Since Allen and coworkers’ seminal paper [25], light beams carrying OAM have spawned a burgeoning area of study, resulting in a plethora of studies and applications [26], including particle trapping [27], tweezing and manipulation [28], astronomical coronagraphy [29], mode-division multiplexing [30], and security [31]. Discrete optical elements perform most methods of generating optical vortices, which are traditionally divided into two groups: spatial and fiber generating methods [32]. Diffractive optical components [33,34], cylindrical lens mode converters [35], spiral phase plates (SPPs) [36,37], circular and spiral gratings [38], spatial light modulators [39], metamaterials [40], and q-plates [41] are among the devices in the first category. On the millimeter scale, the second category of fiber-based systems, such as fiber gratings [42], chirally coupled core fibers [43], and photonic lanterns [44], seem to provide more promising solutions in terms of system size. In addition, the solutions based on photonic integrated circuits (PICs), due to their energy efficiency, small footprint, and performance reliability, become a sensible option for implementing the OAM-based applications. Furthermore, PIC’s fabrication processes ensure repeatability in the large-scale production of the developed devices. The PIC-based OAM modes generator satisfies the modern trend toward optical integration in terms of practical miniaturization and multiplexing optical signals for transmission in a single propagation medium.
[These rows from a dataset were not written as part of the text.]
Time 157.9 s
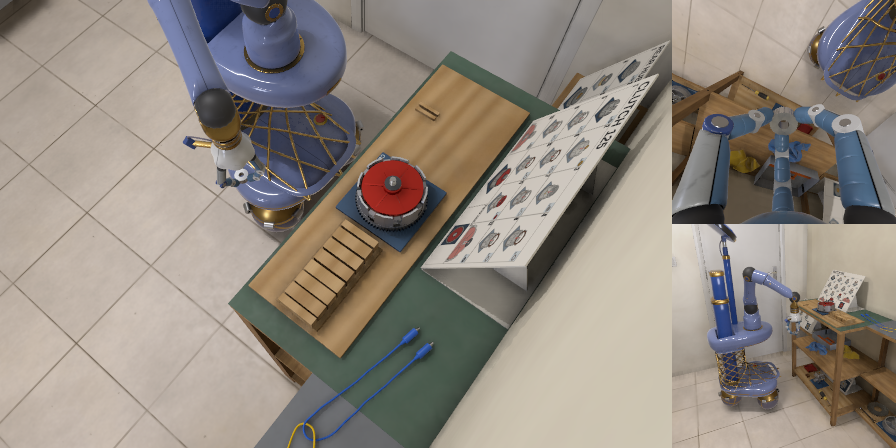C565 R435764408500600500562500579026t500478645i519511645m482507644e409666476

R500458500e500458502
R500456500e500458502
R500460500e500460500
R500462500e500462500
The generation of in-plane or out-of-plane light with OAM is an interesting topic that has been studied by researchers all over the world. The popularity of this topic can be witnessed in Figure 1 where the number of published papers index in the Scopus database is presented from the years 2000–2021. It shows a linear trend in the publication of papers as the topic is developing with time and several new techniques have been proposed for the efficient generation of light with OAM.
In this paper, the most significant and recent advances in the generation of light with OAM are discussed. We have focused on three different methods that are popular among the scientific community and widely researched in recent times. In Section 2, OAM generation via diffractive optics is discussed. It involves three significant methods, i.e., spiral phase plate (hereafter expressed as SPP), computer-generated holograms (hereafter expressed as CGHs), and diffractive optical elements (DOEs) that are considered in detail. Section 3 is devoted to metasurfaces (hereafter expressed as MSs). In recent times, the adaptable MSs, 2D arrays of subwavelength structures with space-variant phase responses, deliver robust and accessible methods for the generation of OAM. Section 4 discusses recent developments in OAM generation in photonic integrated circuits (PICs). These OAM generators can be separated into two categories; one is that OAM beams are created out-of-plane and transmitted in free space, while the other is that OAM beams are produced in-plane and propagated in waveguides (hereafter represented as WG). The latter has attracted a lot of interest in fully utilizing the distinctive characteristic of OAM beams in guided optics. Nevertheless, to ensure uniform spatial distributions of multi-coupled WGs, the majority of the integrated OAM generators need extremely critical dimension control technology. In the end, a brief overview of the OAM detection methods is discussed in Section 5 followed by the conclusion in Section 6.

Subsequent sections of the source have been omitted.